Jones Act Cruise Ships
Shipping industry by ensuring that only US.
Jones act cruise ships. The Jones Act was initiated in 1920 as part of the Merchant Marine Act and it bars ships from transporting goods from US port to US port unless. And to that end the law has always worked well. Are cruise ships subjected to the Jones Act.
Points is reserved for US. Even some cruise lines cite the Jones Act as the reason why their ships need to stop in a foreign port. Basically speaking the movement of merchandise in the domestic waterborne trades is governed by Section 27 of the Merchant Marine Act of 1920 46 USC.
Are cruise ships subjected to the Jones Act. The Jones Act is a 100-year-old regulatory relic instituted during the Wilson administration to protect our maritime industry. For over 100 years US.
The Jones Act also known as the Passenger Services Act prohibits ships of Non-US registry from embarking and debarking guests at two different US ports. The law can also impact passengers as a Jones Act cruise ships penalty imposes fines on passengers who embark or disembark at the wrong port. Ports unless they stop at a foreign port.
Simply put because of the Jones Act cruise ships that were not US-built US-owned and with US crews cannot travel between US. Many cruise ship employees receive legal protection from the Jones Act. This means that a ship that is foreign in any way origin ownership crew ship can go roundtrip from Seattle to Alaska or San Francisco only if it stops in Canada.

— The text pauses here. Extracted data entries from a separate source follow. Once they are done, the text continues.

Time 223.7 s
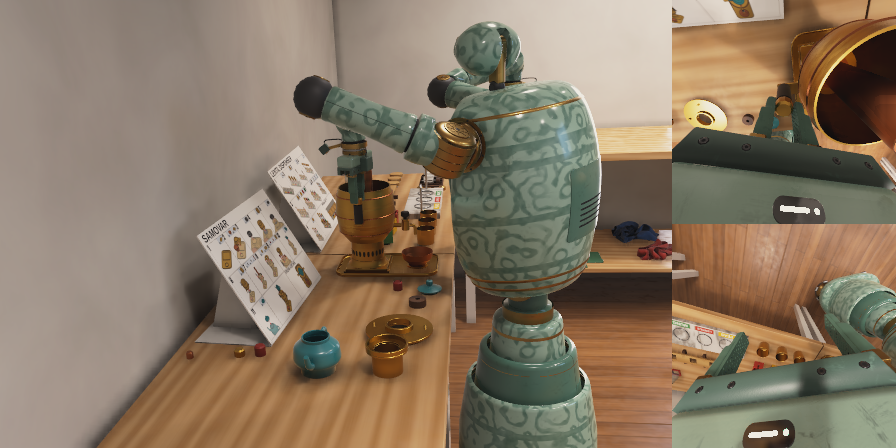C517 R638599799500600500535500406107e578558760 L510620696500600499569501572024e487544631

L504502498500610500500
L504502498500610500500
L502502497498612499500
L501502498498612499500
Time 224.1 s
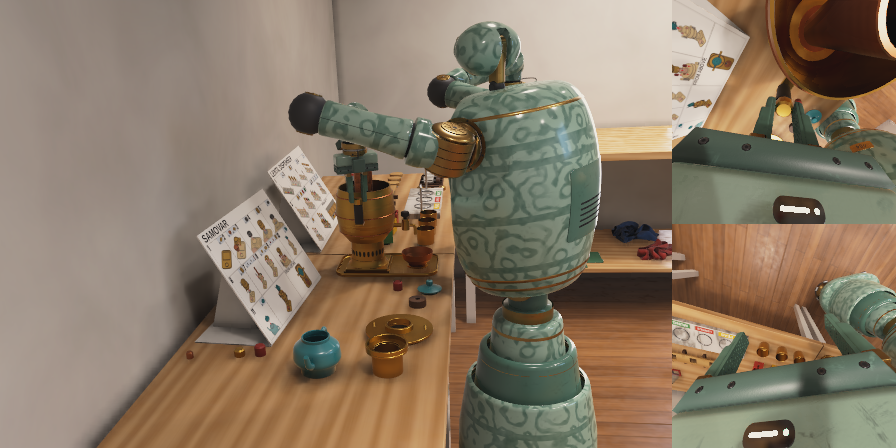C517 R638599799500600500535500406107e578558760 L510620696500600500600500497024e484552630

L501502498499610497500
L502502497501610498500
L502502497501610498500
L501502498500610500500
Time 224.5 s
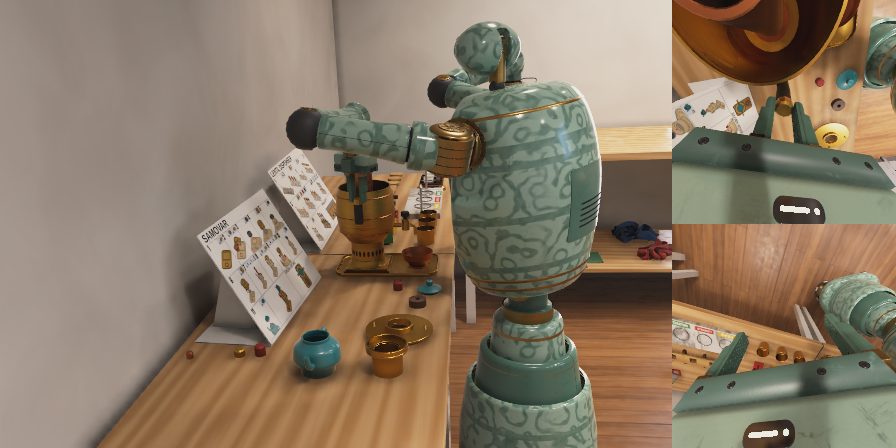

The short description says that you cannot transport cargo or passengers between two American ports unless you use ships built in American shipyards flagged as an American ship. Legislation called The Jones Act has dictated that only American-owned crewed registered and built ships can transport cargo between US. The Jones Act is not to be confused with the Death on the High Seas Act another United States maritime law that does not apply to coastal and in-land navigable waters.